Le feuilleton du futur stade du Paris Saint-Germain vient de franchir un nouveau palier de tension. Alors que le divorce avec la Mairie de Paris semblait acté, de nouveaux rebondissements politiques et l’émergence d’une piste sérieuse à Massy viennent totalement redistribuer les cartes pour l’avenir de nos Rouge & Bleu.
Massy en pole position pour accueillir le nouveau jardin parisien ?
C’est une information qui fait trembler les travées du seizième arrondissement. Selon les révélations de PSGINSIDE-ACTUS, la direction du club de la capitale n’a jamais été aussi sérieuse concernant un départ définitif de son enceinte historique.

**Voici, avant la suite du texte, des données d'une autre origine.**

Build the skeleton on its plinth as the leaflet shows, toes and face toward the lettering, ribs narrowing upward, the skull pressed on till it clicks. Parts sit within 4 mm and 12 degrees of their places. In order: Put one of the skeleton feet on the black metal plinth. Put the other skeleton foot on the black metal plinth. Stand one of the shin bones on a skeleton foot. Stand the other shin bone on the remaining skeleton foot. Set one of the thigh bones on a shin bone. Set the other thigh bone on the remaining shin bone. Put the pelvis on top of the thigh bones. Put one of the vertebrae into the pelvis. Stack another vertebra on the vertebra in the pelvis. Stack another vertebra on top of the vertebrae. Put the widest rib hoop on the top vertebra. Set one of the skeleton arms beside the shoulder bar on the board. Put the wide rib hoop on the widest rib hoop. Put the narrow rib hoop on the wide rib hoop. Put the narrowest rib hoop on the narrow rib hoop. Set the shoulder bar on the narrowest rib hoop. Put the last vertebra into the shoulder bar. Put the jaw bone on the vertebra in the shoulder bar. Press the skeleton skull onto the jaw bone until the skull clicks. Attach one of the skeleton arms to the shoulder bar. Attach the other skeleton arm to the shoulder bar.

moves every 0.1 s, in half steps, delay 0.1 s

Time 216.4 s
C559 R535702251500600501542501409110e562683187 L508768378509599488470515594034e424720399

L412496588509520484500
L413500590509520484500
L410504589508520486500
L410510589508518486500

Si la date butoir du 31 décembre a été repoussée, le club ne compte plus attendre indéfiniment.
Actuellement, c’est la commune de Massy qui tiendrait la corde pour accueillir le futur stade ultra-moderne du PSG. Initialement prévue pour fin 2025, la décision finale de Nasser Al-Khelaïfi et de l’état-major parisien pourrait être avancée à la fin de la saison actuelle. Le PSG veut trancher, et vite, pour lancer ce chantier colossal.
Municipales 2026 : Le Parc des Princes au cœur de la bataille
Pourquoi ce soudain coup d’accélérateur ? Tout se joue en coulisses, sur le terrain politique. Alors qu’Anne Hidalgo maintient son veto ferme sur la vente du stade, ses potentiels successeurs commencent à briser le tabou.

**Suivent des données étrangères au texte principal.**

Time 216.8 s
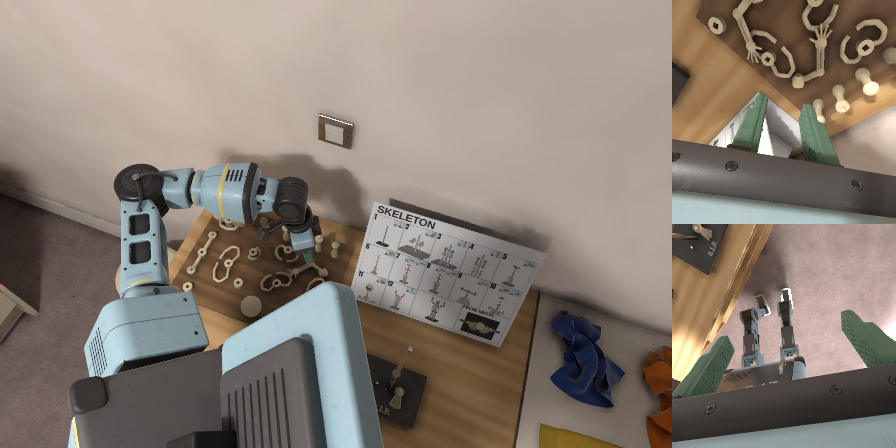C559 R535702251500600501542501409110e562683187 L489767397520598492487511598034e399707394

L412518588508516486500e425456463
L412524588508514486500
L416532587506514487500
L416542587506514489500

Dans un entretien accordé à nos confrères du journal L’Équipe, Emmanuel Grégoire, ancien premier adjoint et candidat à la mairie, a jeté un pavé dans la mare. Il se dit désormais favorable à une vente du Parc des Princes au club pour sortir de l’impasse. Une vision partagée par Rachida Dati, également candidate, créant un front politique inédit face à la position actuelle de la municipalité.

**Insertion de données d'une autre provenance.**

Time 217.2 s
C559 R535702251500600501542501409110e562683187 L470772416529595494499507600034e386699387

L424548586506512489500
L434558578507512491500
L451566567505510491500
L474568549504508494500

Deux options sont désormais sur la table pour convaincre le club de rester :
- Une location longue durée (bail emphytéotique), qui laisse pour l’instant la direction parisienne très dubitative.
- Une vente encadrée avec des clauses de protection pour la Ville de Paris.
L’ultimatum de Nasser Al-Khelaïfi : 60 000 places ou rien
Pour le président du PSG, la position est limpide : sans être propriétaire, impossible d’investir les centaines de millions d’euros nécessaires à la modernisation. L’objectif est vital pour la croissance du club en Europe : passer d’une capacité de 48 000 à 60 000 places.
Si la porte de la vente reste fermée après les prochaines élections, le projet de construction à Massy ou Poissy deviendra une réalité inévitable. Entre le poids de l’histoire et les ambitions d’un géant européen, le cœur des supporters balance. Une chose est sûre : l’avenir du PSG ne s’est jamais autant joué hors du terrain.